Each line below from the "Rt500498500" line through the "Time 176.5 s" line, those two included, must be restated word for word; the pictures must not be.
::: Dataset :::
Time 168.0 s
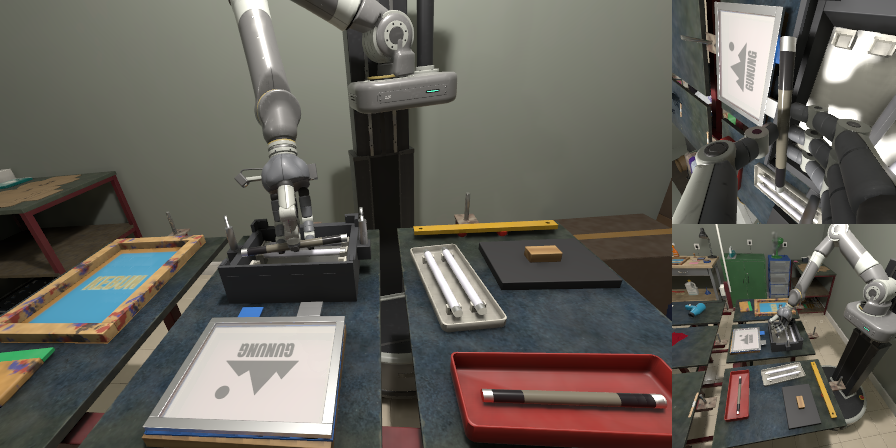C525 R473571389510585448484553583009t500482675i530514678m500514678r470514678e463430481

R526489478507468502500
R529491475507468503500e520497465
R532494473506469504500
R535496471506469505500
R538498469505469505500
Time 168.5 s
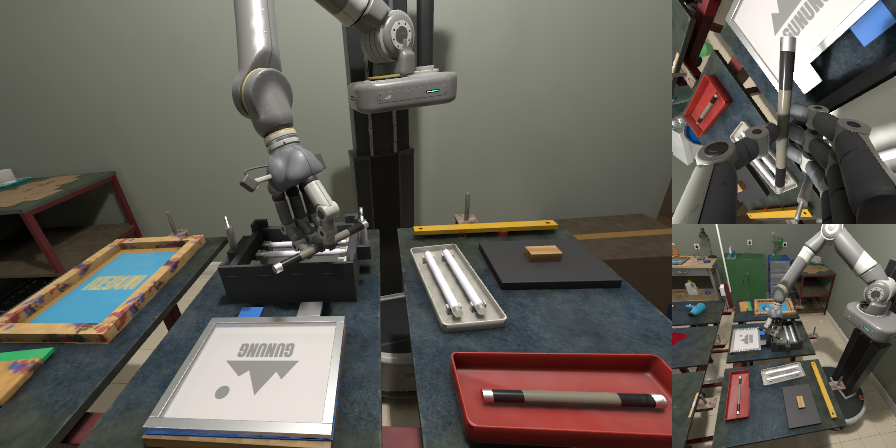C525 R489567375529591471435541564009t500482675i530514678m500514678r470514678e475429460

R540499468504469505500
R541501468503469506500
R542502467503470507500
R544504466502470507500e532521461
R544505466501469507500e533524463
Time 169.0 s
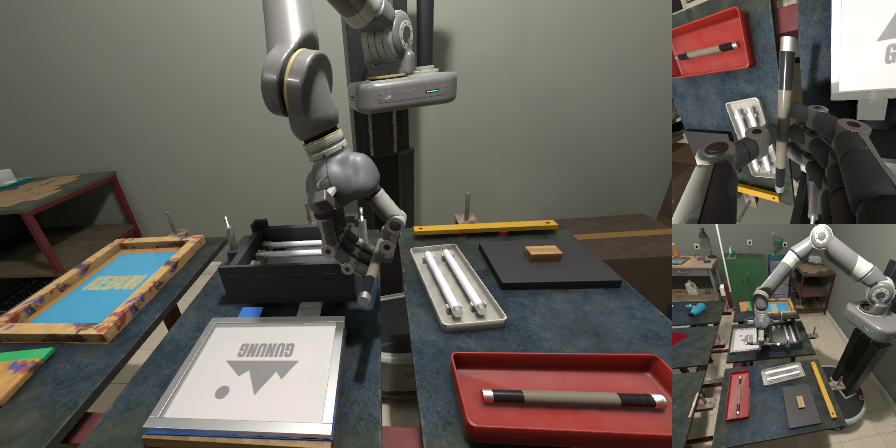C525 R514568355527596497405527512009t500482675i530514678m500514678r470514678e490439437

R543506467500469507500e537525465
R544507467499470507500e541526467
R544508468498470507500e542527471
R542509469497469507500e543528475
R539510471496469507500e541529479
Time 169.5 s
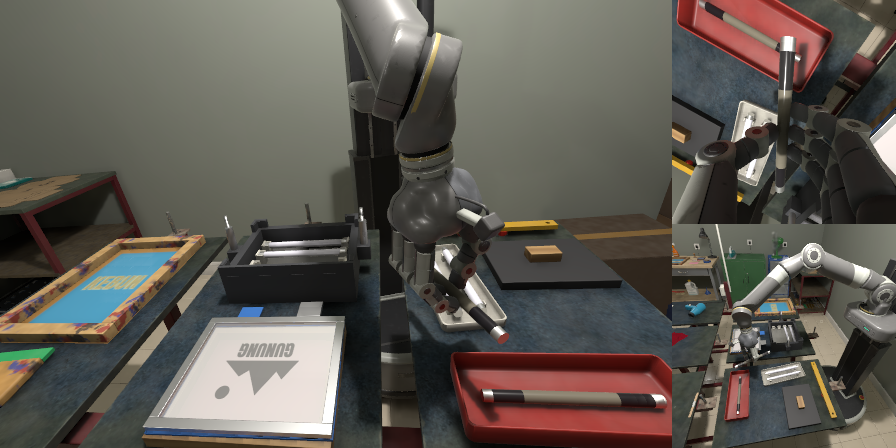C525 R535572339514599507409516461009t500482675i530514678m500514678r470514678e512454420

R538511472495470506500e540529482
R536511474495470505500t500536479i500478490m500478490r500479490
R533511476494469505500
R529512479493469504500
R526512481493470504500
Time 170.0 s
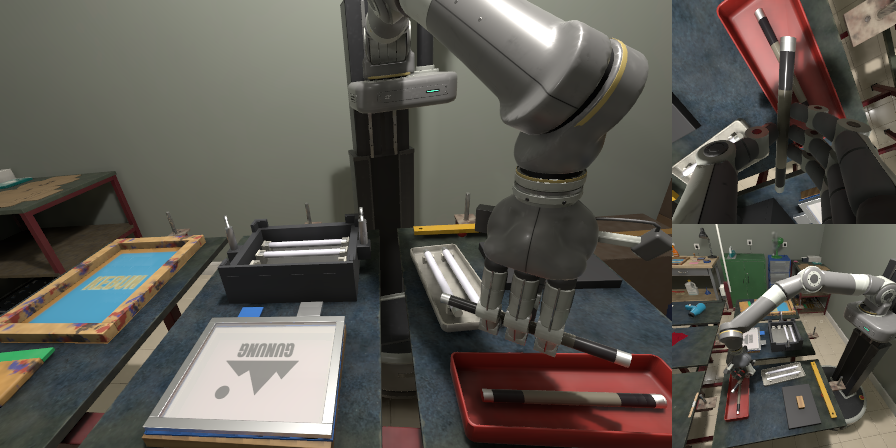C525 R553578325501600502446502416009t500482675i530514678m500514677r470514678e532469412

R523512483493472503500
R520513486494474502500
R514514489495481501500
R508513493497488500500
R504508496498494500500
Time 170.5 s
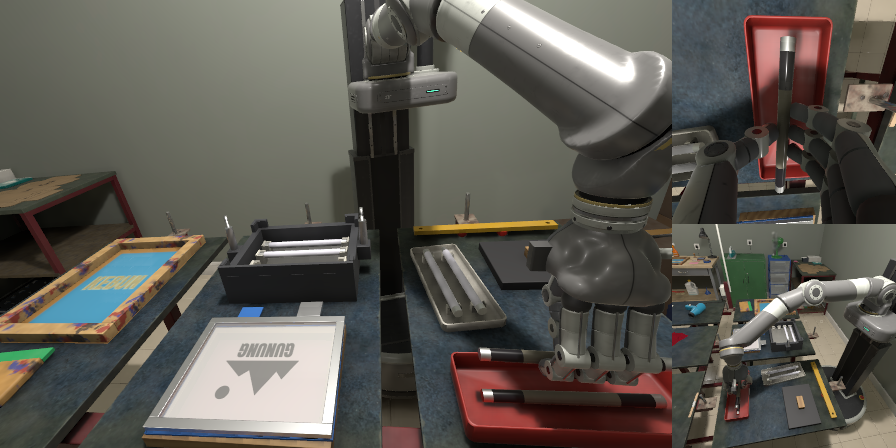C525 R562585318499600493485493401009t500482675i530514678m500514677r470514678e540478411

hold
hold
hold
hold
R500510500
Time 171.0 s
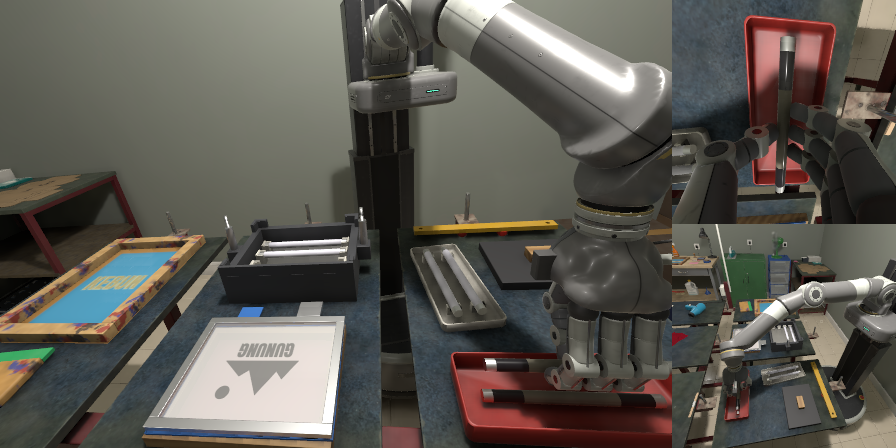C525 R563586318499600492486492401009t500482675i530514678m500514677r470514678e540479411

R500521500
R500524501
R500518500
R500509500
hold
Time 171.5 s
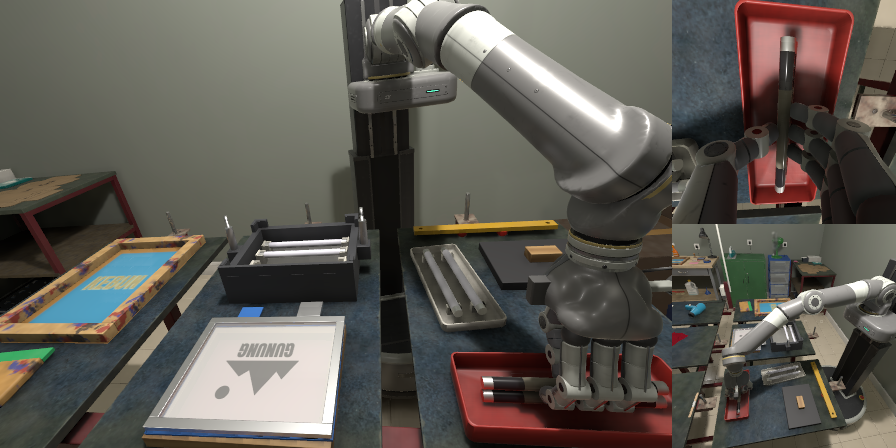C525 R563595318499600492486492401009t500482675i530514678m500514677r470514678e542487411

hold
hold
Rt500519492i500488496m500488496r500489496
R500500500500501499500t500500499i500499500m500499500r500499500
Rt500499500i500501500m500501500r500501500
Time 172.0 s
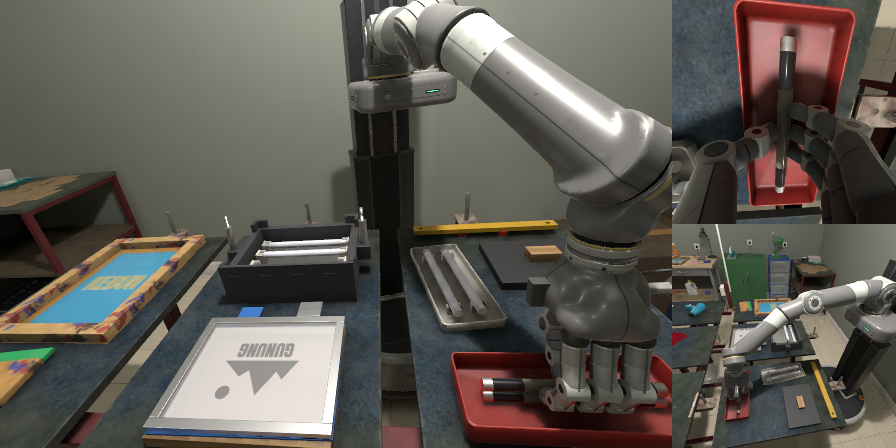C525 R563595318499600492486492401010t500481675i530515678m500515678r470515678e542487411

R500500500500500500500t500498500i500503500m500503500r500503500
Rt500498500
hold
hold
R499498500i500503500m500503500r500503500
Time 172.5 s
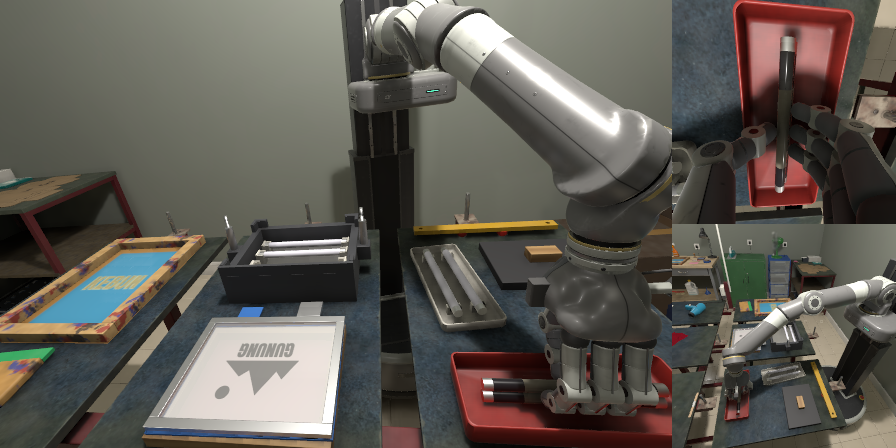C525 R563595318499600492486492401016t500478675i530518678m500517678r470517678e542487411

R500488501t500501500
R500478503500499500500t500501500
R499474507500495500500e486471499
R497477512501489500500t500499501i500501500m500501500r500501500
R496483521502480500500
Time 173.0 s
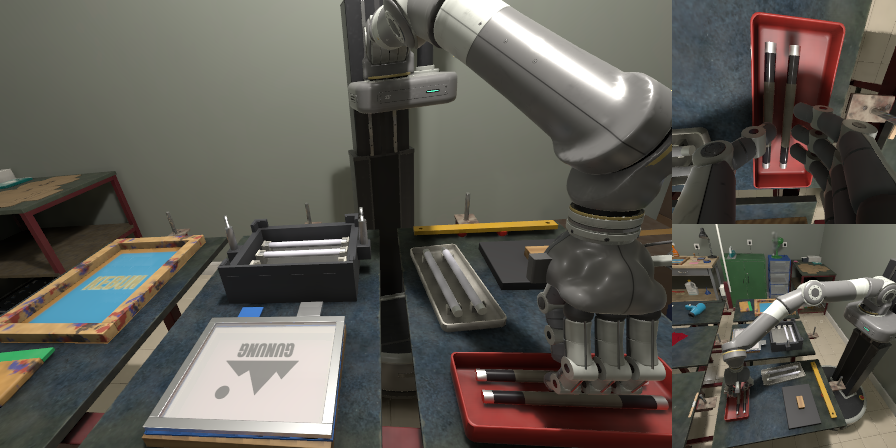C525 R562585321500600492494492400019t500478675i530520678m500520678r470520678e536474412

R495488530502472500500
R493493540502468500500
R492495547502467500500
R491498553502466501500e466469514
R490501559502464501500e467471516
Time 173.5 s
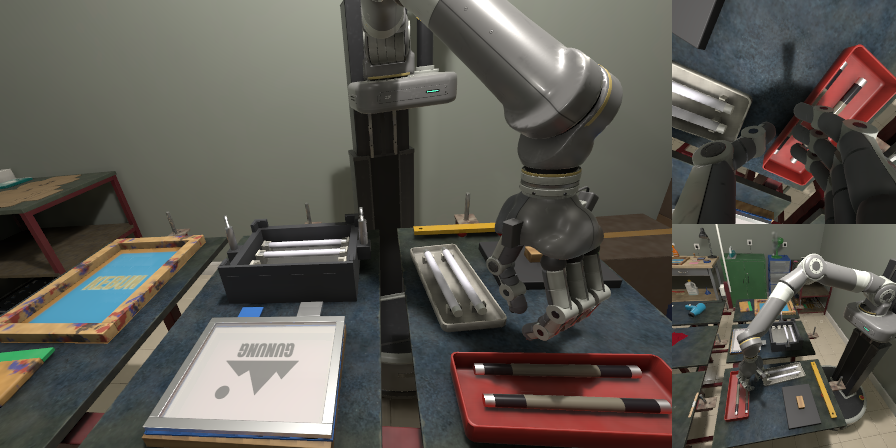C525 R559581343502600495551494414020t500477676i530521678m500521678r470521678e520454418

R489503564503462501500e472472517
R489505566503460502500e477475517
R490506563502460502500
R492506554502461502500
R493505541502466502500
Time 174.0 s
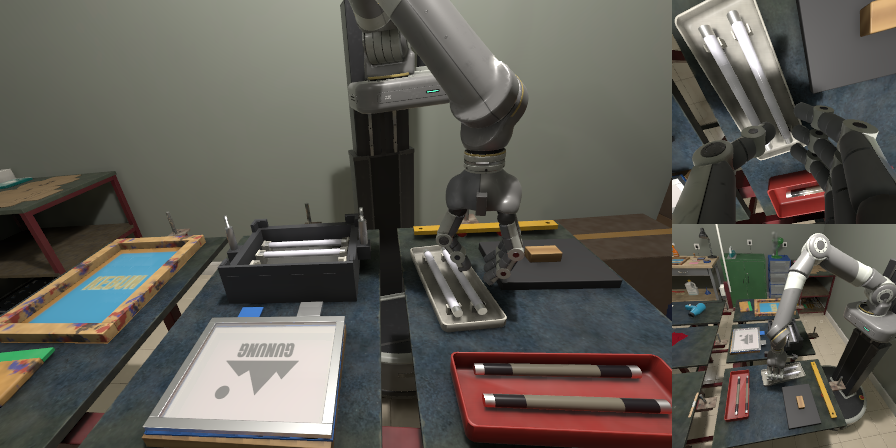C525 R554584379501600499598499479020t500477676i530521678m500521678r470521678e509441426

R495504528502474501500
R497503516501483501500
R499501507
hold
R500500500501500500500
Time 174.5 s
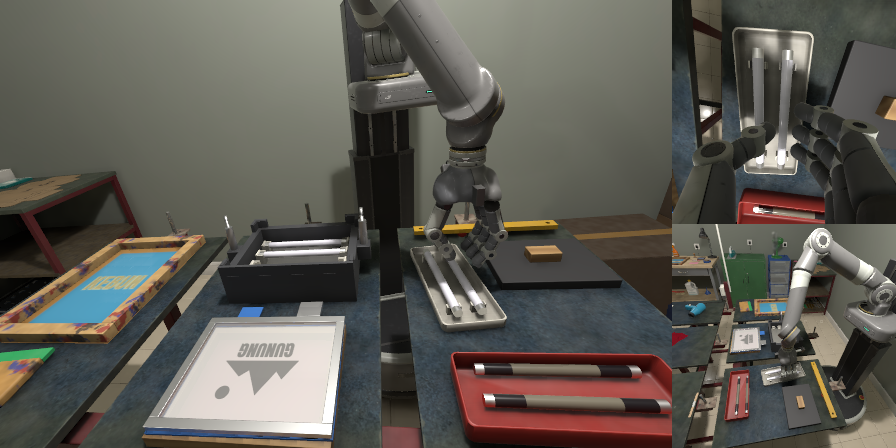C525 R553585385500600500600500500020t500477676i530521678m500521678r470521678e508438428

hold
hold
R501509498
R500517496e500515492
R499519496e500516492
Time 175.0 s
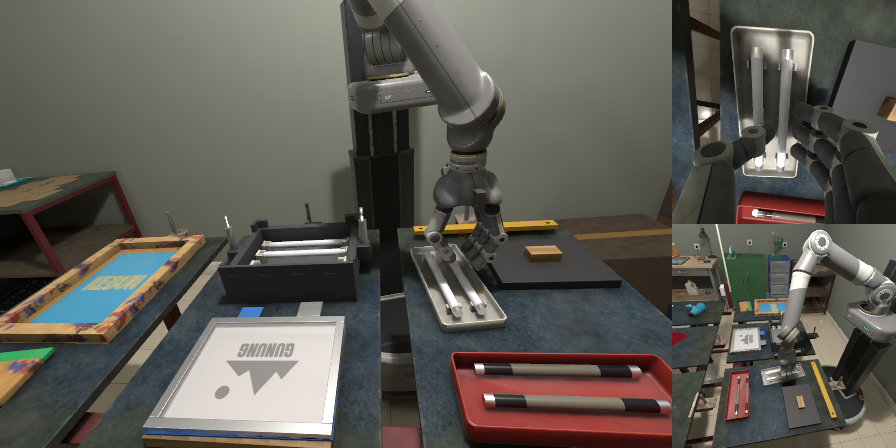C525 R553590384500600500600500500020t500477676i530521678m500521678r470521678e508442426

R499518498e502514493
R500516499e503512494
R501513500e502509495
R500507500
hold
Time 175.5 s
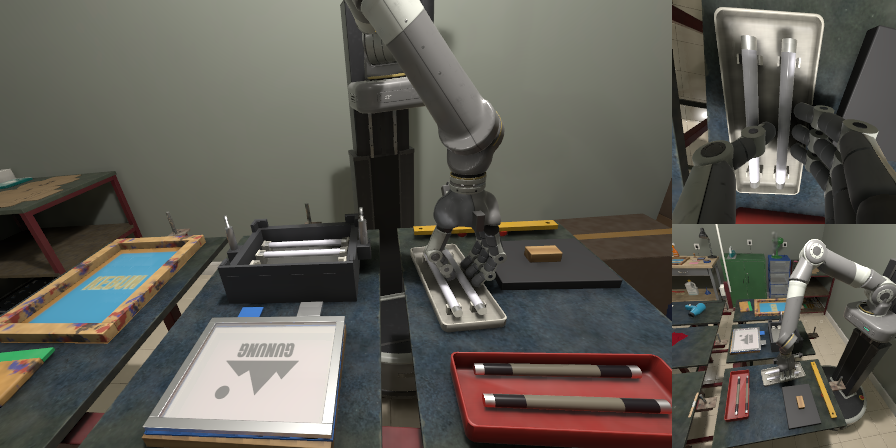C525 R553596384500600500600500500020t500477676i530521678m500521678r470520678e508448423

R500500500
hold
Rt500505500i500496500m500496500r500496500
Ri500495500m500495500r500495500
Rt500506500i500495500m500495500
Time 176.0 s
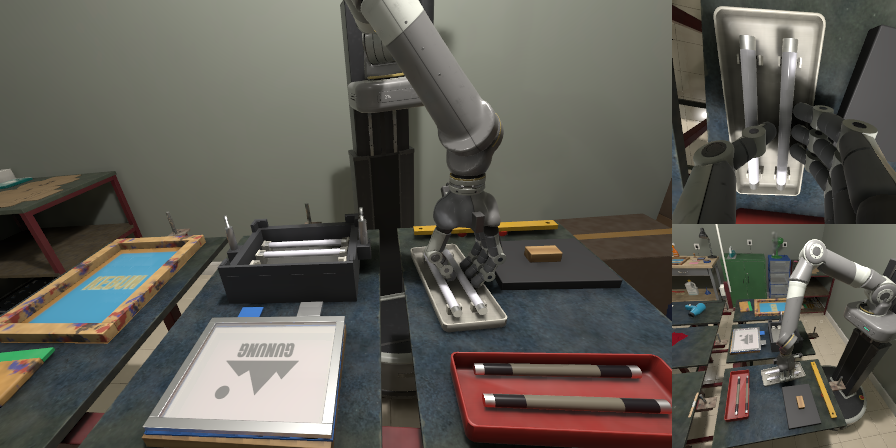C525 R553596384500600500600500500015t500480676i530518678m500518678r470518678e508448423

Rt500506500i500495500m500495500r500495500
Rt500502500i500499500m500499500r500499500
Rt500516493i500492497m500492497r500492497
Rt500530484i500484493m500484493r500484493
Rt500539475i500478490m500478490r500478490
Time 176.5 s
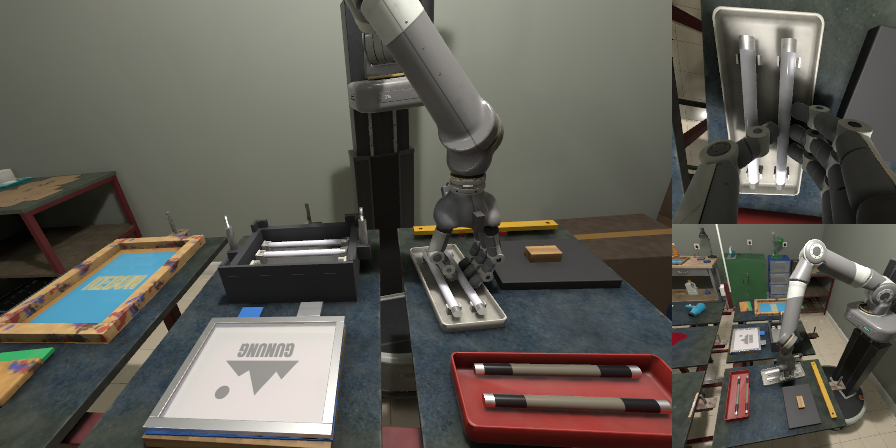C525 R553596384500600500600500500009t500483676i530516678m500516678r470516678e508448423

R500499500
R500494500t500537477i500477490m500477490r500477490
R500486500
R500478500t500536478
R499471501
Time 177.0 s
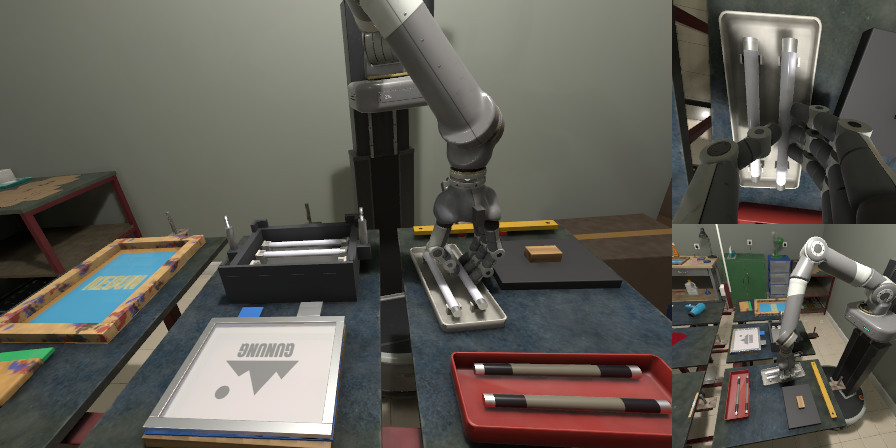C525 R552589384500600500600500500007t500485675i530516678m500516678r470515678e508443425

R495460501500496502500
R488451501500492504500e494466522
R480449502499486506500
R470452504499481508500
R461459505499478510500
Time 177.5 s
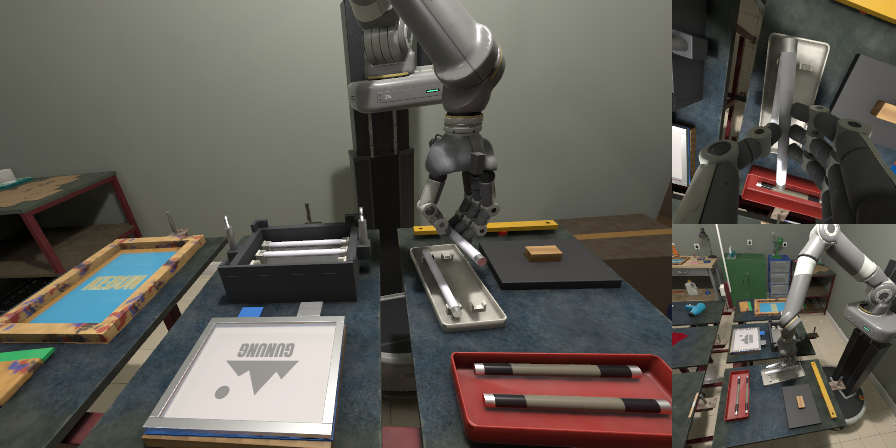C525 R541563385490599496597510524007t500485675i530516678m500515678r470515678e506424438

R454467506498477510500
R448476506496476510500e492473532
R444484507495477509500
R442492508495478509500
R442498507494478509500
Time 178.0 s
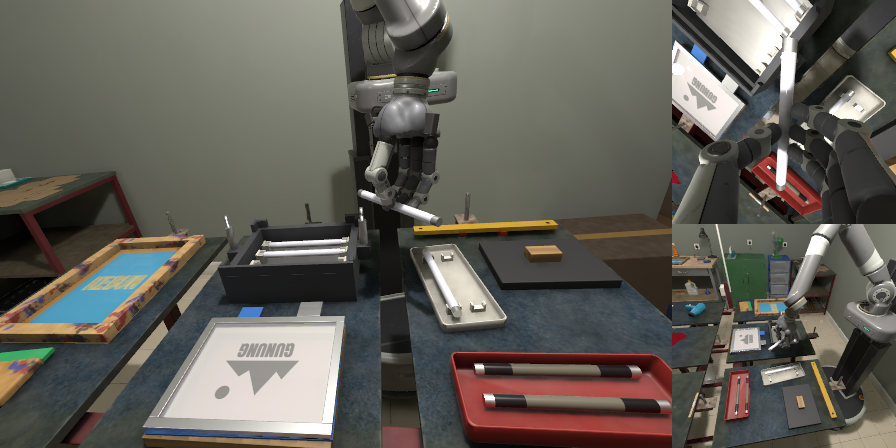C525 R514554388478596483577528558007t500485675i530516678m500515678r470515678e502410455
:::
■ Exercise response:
Rt500498500
hold
hold
R499498500i500503500m500503500r500503500
Time 172.5 s
C525 R563595318499600492486492401016t500478675i530518678m500517678r470517678e542487411

R500488501t500501500
R500478503500499500500t500501500
R499474507500495500500e486471499
R497477512501489500500t500499501i500501500m500501500r500501500
R496483521502480500500
Time 173.0 s
C525 R562585321500600492494492400019t500478675i530520678m500520678r470520678e536474412

R495488530502472500500
R493493540502468500500
R492495547502467500500
R491498553502466501500e466469514
R490501559502464501500e467471516
Time 173.5 s
C525 R559581343502600495551494414020t500477676i530521678m500521678r470521678e520454418

R489503564503462501500e472472517
R489505566503460502500e477475517
R490506563502460502500
R492506554502461502500
R493505541502466502500
Time 174.0 s
C525 R554584379501600499598499479020t500477676i530521678m500521678r470521678e509441426

R495504528502474501500
R497503516501483501500
R499501507
hold
R500500500501500500500
Time 174.5 s
C525 R553585385500600500600500500020t500477676i530521678m500521678r470521678e508438428

hold
hold
R501509498
R500517496e500515492
R499519496e500516492
Time 175.0 s
C525 R553590384500600500600500500020t500477676i530521678m500521678r470521678e508442426

R499518498e502514493
R500516499e503512494
R501513500e502509495
R500507500
hold
Time 175.5 s
C525 R553596384500600500600500500020t500477676i530521678m500521678r470520678e508448423

R500500500
hold
Rt500505500i500496500m500496500r500496500
Ri500495500m500495500r500495500
Rt500506500i500495500m500495500
Time 176.0 s
C525 R553596384500600500600500500015t500480676i530518678m500518678r470518678e508448423

Rt500506500i500495500m500495500r500495500
Rt500502500i500499500m500499500r500499500
Rt500516493i500492497m500492497r500492497
Rt500530484i500484493m500484493r500484493
Rt500539475i500478490m500478490r500478490
Time 176.5 s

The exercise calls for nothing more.